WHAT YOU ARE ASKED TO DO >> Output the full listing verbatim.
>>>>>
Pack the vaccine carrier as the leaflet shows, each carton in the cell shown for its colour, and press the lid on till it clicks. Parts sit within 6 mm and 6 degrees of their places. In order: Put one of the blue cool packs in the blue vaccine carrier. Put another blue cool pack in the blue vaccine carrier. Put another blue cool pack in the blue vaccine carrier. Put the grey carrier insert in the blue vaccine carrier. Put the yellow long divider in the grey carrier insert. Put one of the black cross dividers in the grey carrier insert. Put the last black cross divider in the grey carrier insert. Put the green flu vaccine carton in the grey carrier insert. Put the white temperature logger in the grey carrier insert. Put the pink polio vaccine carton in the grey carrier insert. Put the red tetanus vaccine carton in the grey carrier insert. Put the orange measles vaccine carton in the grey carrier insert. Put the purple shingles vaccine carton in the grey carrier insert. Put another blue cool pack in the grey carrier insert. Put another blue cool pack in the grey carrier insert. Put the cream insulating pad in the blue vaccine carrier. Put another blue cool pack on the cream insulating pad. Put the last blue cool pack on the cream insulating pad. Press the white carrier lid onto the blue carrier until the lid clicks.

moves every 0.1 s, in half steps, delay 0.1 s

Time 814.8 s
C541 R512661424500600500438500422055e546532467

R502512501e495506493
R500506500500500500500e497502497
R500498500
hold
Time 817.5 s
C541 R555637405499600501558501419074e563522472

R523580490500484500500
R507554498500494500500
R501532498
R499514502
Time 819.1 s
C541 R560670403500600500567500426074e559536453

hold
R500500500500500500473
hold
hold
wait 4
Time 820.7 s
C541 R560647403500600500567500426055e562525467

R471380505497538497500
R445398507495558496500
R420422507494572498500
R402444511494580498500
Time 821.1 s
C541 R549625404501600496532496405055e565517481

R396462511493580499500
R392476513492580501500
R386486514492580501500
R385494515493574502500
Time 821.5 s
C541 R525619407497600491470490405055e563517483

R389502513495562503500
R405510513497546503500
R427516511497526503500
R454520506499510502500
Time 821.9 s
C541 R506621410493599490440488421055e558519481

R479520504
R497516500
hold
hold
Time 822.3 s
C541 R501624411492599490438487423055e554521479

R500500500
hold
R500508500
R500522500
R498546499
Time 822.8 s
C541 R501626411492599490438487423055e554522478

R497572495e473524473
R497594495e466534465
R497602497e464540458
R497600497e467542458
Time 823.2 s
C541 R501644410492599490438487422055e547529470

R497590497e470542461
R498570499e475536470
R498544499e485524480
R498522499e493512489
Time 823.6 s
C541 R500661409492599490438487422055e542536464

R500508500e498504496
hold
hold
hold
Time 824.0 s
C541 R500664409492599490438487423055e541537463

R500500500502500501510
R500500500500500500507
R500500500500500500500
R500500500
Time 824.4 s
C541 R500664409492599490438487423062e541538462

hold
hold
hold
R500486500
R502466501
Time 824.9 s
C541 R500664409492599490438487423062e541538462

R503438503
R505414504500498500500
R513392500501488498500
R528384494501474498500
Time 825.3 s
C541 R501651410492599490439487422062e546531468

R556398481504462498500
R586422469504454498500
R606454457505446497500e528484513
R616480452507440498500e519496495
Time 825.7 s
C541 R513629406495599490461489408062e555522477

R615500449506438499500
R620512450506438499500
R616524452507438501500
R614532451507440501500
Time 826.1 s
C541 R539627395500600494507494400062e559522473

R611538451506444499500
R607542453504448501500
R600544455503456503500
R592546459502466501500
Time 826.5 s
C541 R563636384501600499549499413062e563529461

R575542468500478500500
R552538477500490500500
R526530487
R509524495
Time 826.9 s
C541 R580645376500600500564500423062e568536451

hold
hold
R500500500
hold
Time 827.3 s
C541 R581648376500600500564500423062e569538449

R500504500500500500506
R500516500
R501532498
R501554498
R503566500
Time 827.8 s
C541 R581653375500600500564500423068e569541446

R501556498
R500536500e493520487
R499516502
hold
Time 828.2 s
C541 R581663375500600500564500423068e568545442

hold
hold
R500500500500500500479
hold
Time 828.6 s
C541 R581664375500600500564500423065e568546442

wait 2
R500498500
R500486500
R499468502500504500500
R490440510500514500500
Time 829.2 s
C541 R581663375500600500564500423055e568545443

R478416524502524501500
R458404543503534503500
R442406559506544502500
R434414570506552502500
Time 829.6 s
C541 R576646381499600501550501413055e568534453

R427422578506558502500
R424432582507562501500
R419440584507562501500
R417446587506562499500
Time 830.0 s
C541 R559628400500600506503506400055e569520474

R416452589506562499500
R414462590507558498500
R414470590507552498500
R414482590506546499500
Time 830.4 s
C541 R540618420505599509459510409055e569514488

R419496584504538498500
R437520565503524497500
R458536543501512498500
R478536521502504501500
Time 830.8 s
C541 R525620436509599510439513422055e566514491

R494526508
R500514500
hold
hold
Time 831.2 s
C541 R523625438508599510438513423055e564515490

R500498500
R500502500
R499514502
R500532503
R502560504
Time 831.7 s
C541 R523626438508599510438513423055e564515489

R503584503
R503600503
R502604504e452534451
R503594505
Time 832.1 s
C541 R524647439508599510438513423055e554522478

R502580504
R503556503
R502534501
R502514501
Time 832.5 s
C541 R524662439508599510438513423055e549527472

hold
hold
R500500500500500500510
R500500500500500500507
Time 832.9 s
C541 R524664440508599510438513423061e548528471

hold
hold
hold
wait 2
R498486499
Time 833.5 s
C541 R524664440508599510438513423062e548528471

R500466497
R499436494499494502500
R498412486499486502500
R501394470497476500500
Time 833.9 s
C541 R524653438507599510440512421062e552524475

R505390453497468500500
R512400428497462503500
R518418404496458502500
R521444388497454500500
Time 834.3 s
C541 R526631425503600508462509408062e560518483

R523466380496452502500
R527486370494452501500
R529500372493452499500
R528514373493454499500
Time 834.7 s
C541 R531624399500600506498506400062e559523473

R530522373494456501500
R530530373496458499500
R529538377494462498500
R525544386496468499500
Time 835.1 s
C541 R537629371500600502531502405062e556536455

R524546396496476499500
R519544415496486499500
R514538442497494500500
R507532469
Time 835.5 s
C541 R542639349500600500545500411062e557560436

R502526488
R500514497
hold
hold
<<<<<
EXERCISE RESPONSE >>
Pack the vaccine carrier as the leaflet shows, each carton in the cell shown for its colour, and press the lid on till it clicks. Parts sit within 6 mm and 6 degrees of their places. In order: Put one of the blue cool packs in the blue vaccine carrier. Put another blue cool pack in the blue vaccine carrier. Put another blue cool pack in the blue vaccine carrier. Put the grey carrier insert in the blue vaccine carrier. Put the yellow long divider in the grey carrier insert. Put one of the black cross dividers in the grey carrier insert. Put the last black cross divider in the grey carrier insert. Put the green flu vaccine carton in the grey carrier insert. Put the white temperature logger in the grey carrier insert. Put the pink polio vaccine carton in the grey carrier insert. Put the red tetanus vaccine carton in the grey carrier insert. Put the orange measles vaccine carton in the grey carrier insert. Put the purple shingles vaccine carton in the grey carrier insert. Put another blue cool pack in the grey carrier insert. Put another blue cool pack in the grey carrier insert. Put the cream insulating pad in the blue vaccine carrier. Put another blue cool pack on the cream insulating pad. Put the last blue cool pack on the cream insulating pad. Press the white carrier lid onto the blue carrier until the lid clicks.

moves every 0.1 s, in half steps, delay 0.1 s

Time 814.8 s
C541 R512661424500600500438500422055e546532467

R502512501e495506493
R500506500500500500500e497502497
R500498500
hold
Time 817.5 s
C541 R555637405499600501558501419074e563522472

R523580490500484500500
R507554498500494500500
R501532498
R499514502
Time 819.1 s
C541 R560670403500600500567500426074e559536453

hold
R500500500500500500473
hold
hold
wait 4
Time 820.7 s
C541 R560647403500600500567500426055e562525467

R471380505497538497500
R445398507495558496500
R420422507494572498500
R402444511494580498500
Time 821.1 s
C541 R549625404501600496532496405055e565517481

R396462511493580499500
R392476513492580501500
R386486514492580501500
R385494515493574502500
Time 821.5 s
C541 R525619407497600491470490405055e563517483

R389502513495562503500
R405510513497546503500
R427516511497526503500
R454520506499510502500
Time 821.9 s
C541 R506621410493599490440488421055e558519481

R479520504
R497516500
hold
hold
Time 822.3 s
C541 R501624411492599490438487423055e554521479

R500500500
hold
R500508500
R500522500
R498546499
Time 822.8 s
C541 R501626411492599490438487423055e554522478

R497572495e473524473
R497594495e466534465
R497602497e464540458
R497600497e467542458
Time 823.2 s
C541 R501644410492599490438487422055e547529470

R497590497e470542461
R498570499e475536470
R498544499e485524480
R498522499e493512489
Time 823.6 s
C541 R500661409492599490438487422055e542536464

R500508500e498504496
hold
hold
hold
Time 824.0 s
C541 R500664409492599490438487423055e541537463

R500500500502500501510
R500500500500500500507
R500500500500500500500
R500500500
Time 824.4 s
C541 R500664409492599490438487423062e541538462

hold
hold
hold
R500486500
R502466501
Time 824.9 s
C541 R500664409492599490438487423062e541538462

R503438503
R505414504500498500500
R513392500501488498500
R528384494501474498500
Time 825.3 s
C541 R501651410492599490439487422062e546531468

R556398481504462498500
R586422469504454498500
R606454457505446497500e528484513
R616480452507440498500e519496495
Time 825.7 s
C541 R513629406495599490461489408062e555522477

R615500449506438499500
R620512450506438499500
R616524452507438501500
R614532451507440501500
Time 826.1 s
C541 R539627395500600494507494400062e559522473

R611538451506444499500
R607542453504448501500
R600544455503456503500
R592546459502466501500
Time 826.5 s
C541 R563636384501600499549499413062e563529461

R575542468500478500500
R552538477500490500500
R526530487
R509524495
Time 826.9 s
C541 R580645376500600500564500423062e568536451

hold
hold
R500500500
hold
Time 827.3 s
C541 R581648376500600500564500423062e569538449

R500504500500500500506
R500516500
R501532498
R501554498
R503566500
Time 827.8 s
C541 R581653375500600500564500423068e569541446

R501556498
R500536500e493520487
R499516502
hold
Time 828.2 s
C541 R581663375500600500564500423068e568545442

hold
hold
R500500500500500500479
hold
Time 828.6 s
C541 R581664375500600500564500423065e568546442

wait 2
R500498500
R500486500
R499468502500504500500
R490440510500514500500
Time 829.2 s
C541 R581663375500600500564500423055e568545443

R478416524502524501500
R458404543503534503500
R442406559506544502500
R434414570506552502500
Time 829.6 s
C541 R576646381499600501550501413055e568534453

R427422578506558502500
R424432582507562501500
R419440584507562501500
R417446587506562499500
Time 830.0 s
C541 R559628400500600506503506400055e569520474

R416452589506562499500
R414462590507558498500
R414470590507552498500
R414482590506546499500
Time 830.4 s
C541 R540618420505599509459510409055e569514488

R419496584504538498500
R437520565503524497500
R458536543501512498500
R478536521502504501500
Time 830.8 s
C541 R525620436509599510439513422055e566514491

R494526508
R500514500
hold
hold
Time 831.2 s
C541 R523625438508599510438513423055e564515490

R500498500
R500502500
R499514502
R500532503
R502560504
Time 831.7 s
C541 R523626438508599510438513423055e564515489

R503584503
R503600503
R502604504e452534451
R503594505
Time 832.1 s
C541 R524647439508599510438513423055e554522478

R502580504
R503556503
R502534501
R502514501
Time 832.5 s
C541 R524662439508599510438513423055e549527472

hold
hold
R500500500500500500510
R500500500500500500507
Time 832.9 s
C541 R524664440508599510438513423061e548528471

hold
hold
hold
wait 2
R498486499
Time 833.5 s
C541 R524664440508599510438513423062e548528471

R500466497
R499436494499494502500
R498412486499486502500
R501394470497476500500
Time 833.9 s
C541 R524653438507599510440512421062e552524475

R505390453497468500500
R512400428497462503500
R518418404496458502500
R521444388497454500500
Time 834.3 s
C541 R526631425503600508462509408062e560518483

R523466380496452502500
R527486370494452501500
R529500372493452499500
R528514373493454499500
Time 834.7 s
C541 R531624399500600506498506400062e559523473

R530522373494456501500
R530530373496458499500
R529538377494462498500
R525544386496468499500
Time 835.1 s
C541 R537629371500600502531502405062e556536455

R524546396496476499500
R519544415496486499500
R514538442497494500500
R507532469
Time 835.5 s
C541 R542639349500600500545500411062e557560436

R502526488
R500514497
hold
hold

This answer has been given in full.